Registrar para dignificar
Año 7. Edición número 310. Domingo 27 de Abril de 2014
Por Alberto Pepe Robles. Instituto del Mundo del Trabajo “Julio Godio” (Untref)
politica@miradasalsur.com
El trabajo dignifica”, dice el dicho. Eso no es del todo cierto. El trabajo dignifica sólo si es trabajo digno. El trabajo indigno no dignifica; degrada e indigna. No es casual que los que ofrecen empleos indignos, se quejen de la Asignación Universal por Hijo o de los planes sociales para las personas más vulnerables. Cuando una persona no tiene nada, acepta cualquier cosa, porque si no, él o ella y sus hijos se mueren de hambre. Los que los explotan les dicen “vagos” y hacen campaña para terminar con los planes sociales. Pero poder rechazar un trabajo indigno no es vagancia, es una conquista y es dignidad.

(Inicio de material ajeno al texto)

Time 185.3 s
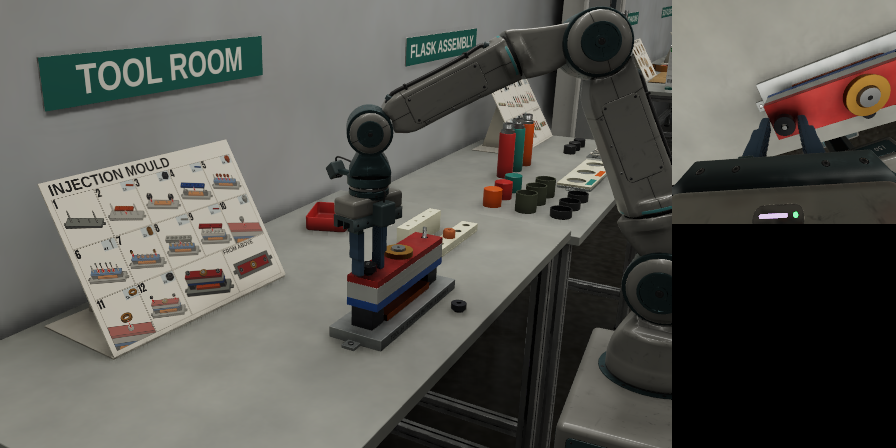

Por eso la decisión del gobierno de Cristina Kirchner de pegar un salto en los próximos dos años, en la lucha contra el trabajo no registrado, no puede merecer otra cosa que apoyo activo por parte de todos aquellos que estén genuinamente a favor de la cultura del trabajo.

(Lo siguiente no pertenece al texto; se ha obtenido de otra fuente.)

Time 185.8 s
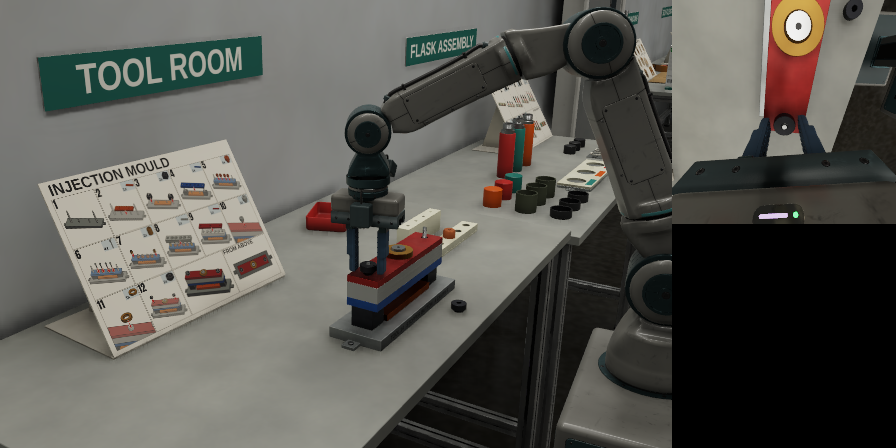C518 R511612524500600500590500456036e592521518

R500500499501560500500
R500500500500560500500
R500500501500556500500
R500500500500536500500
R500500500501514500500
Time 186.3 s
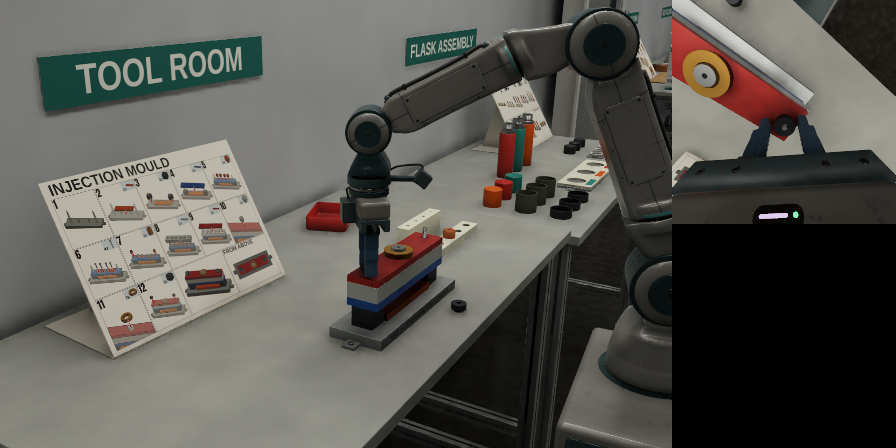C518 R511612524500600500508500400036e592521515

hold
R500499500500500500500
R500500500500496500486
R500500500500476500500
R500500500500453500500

El Proyecto de Ley para la Promoción del Trabajo Registrado y Prevención del Fraude Laboral es uno de los desafíos sociales más importantes de los últimos 40 años. Precisamente a partir de los años ’70, en Argentina y en el resto del mundo, se fue instalando el neoliberalismo con la flexibilización laboral y la tercerización, haciendo que más y más personas trabajaran en condiciones precarias, sin cobertura de salud, sin aportes previsionales, sin derecho a sindicalizarse, sin paritarias ni convenios colectivos, sin vacaciones, aguinaldo ni derecho a una indemnización por despido. De este modo, mientras que en los años ’70, tres de cada cuatro personas tenían un empleo registrado con derechos laborales, al comenzar el siglo XXI, sólo la mitad de las personas tenían un empleo digno.

Esto pasó en todo el mundo, de la mano del modelo neoliberal, la globalización y la irresponsabilidad empresarial. El aumento del empleo no registrado trajo también un aumento del trabajo esclavo como no se veía desde el siglo XIX, y en el caso de las mujeres, un aumento del abuso sexual en el trabajo, la cara silenciada del trabajo femenino en condiciones “flexibles”.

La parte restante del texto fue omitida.